Before I started treatment, I was told that they would bring therapy dogs around and I began to panic. If a dog came near me, I would run, jump, break things, as I screamed. My heart would race and it felt like I stopped breathing.  Now I am trying to figure if I am sitting there plugged up to all these machines, what if I pulled the needle out? I began to pray and made my mind up that if I could face the fear of cancer, I will face my fear of dogs at the same time. My journey started and I became the main attraction.  Everybody would walk up to see how I would respond. At first, I could not relax when the dog came in. The lady had to keep the dog from even touching me. As I continued treatment, I kept dogworking on overcoming my fear. As you can see in the picture, with trusting God to face my fears, I was able to allow the dog to sit beside me and even rub the dog. I can’t express how major that was.

Lesson learned that when we trust God, we can face any fear and overcome them. Life sometimes has us to face some difficult situations and we become fearful of the unknown. I still don’t know why I am afraid of dogs but that fear could hinder me from doing what God has for me to do or can keep me from being in the right place to receive my blessing. Face your fear so that you can overcome what maybe hindering you on your journey. With God all things are possible. Face your fear!

Facing Your Giant

This month, we are introducing our new bloggers not only with their posts, but with a video!

Meet Eliza:

By Eliza Boulware

I am Eliza Boulware, a five year breast cancer survivor. I can recall during a spiritual fast God spoke to do a self-examination. My first thought was checking my spiritual walk but I heard it again, so this time I did a self breast exam. I felt a lump in my left breast.

From there I went to the doctor and completed all tests needed and it was confirmed I had stage 2 aggressive breast cancer. My world was turned upside down. I became afraid that I would die because I had never been sick.
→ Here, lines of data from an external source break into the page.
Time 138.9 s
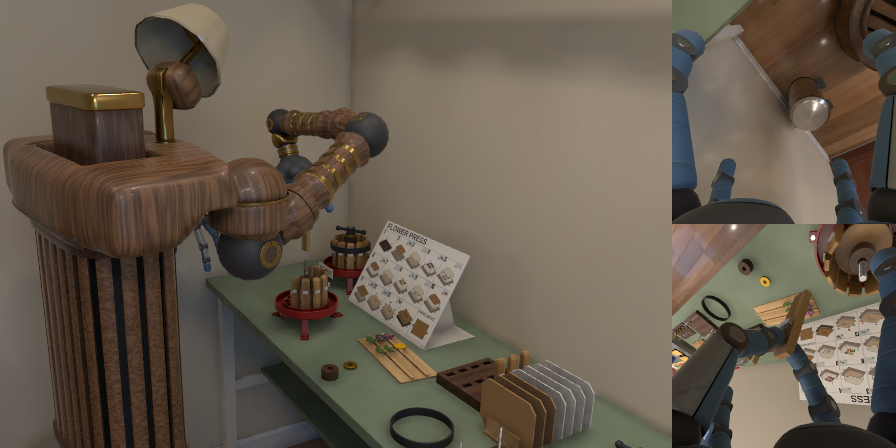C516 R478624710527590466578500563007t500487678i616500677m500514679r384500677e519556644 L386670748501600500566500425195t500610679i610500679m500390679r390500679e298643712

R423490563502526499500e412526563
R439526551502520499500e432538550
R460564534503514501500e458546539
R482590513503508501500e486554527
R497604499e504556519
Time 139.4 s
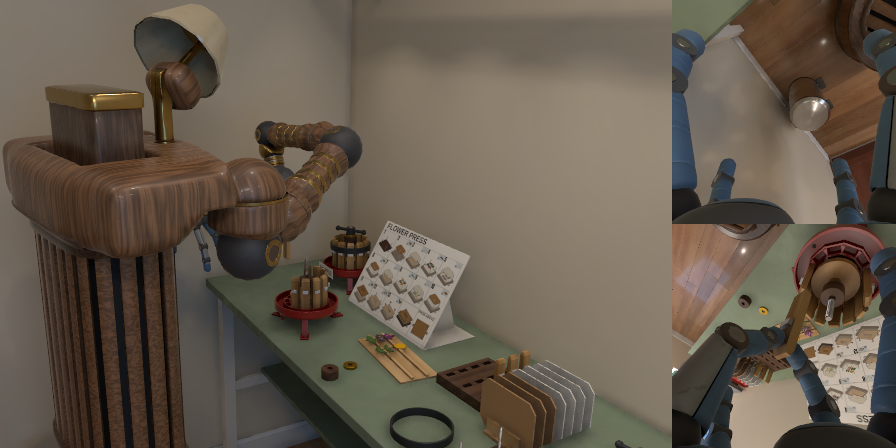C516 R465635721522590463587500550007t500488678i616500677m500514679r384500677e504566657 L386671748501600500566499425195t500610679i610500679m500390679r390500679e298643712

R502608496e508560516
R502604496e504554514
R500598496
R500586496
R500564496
After losing both of my parents, I had spoken that when I find any health problems, I did not want to suffer long.  Now I am looking at my children and my granddaughter and saying, “not now Lord!”

I held it together at first. I allowed one tear drop when I was first told I had breast cancer but the flood gates opened when I sat with the counselor who went over the financial cost. I cried so hard because as a single low-income woman, how can I afford this and take care of my children?

As a minister of God, I had believed I was healed and now I was angry at God. I began to pray and I had to face that this was a cross I had to bear. I had to face this giant and believe I have the victory.  Faith no longer was just a word but it became a true action word for me. I faced the giant called CANCER and defeated it. I went through 12 rounds total chemo treatments and 33 rounds of radiation. I lost my hair and did not hide it. My fingers and feet turned black. I told my story every chance I got. I continued to go to work, host my yearly conference and continued to preach God’s word. I faced my giant with my faith and family support.

I encourage everyone to face your giant. At first, it looks bigger than you can handle, but with God CANCER became cancer.  Facing your giant with truth and education helps you know how to defeat your giant. Never give up – you have the victory.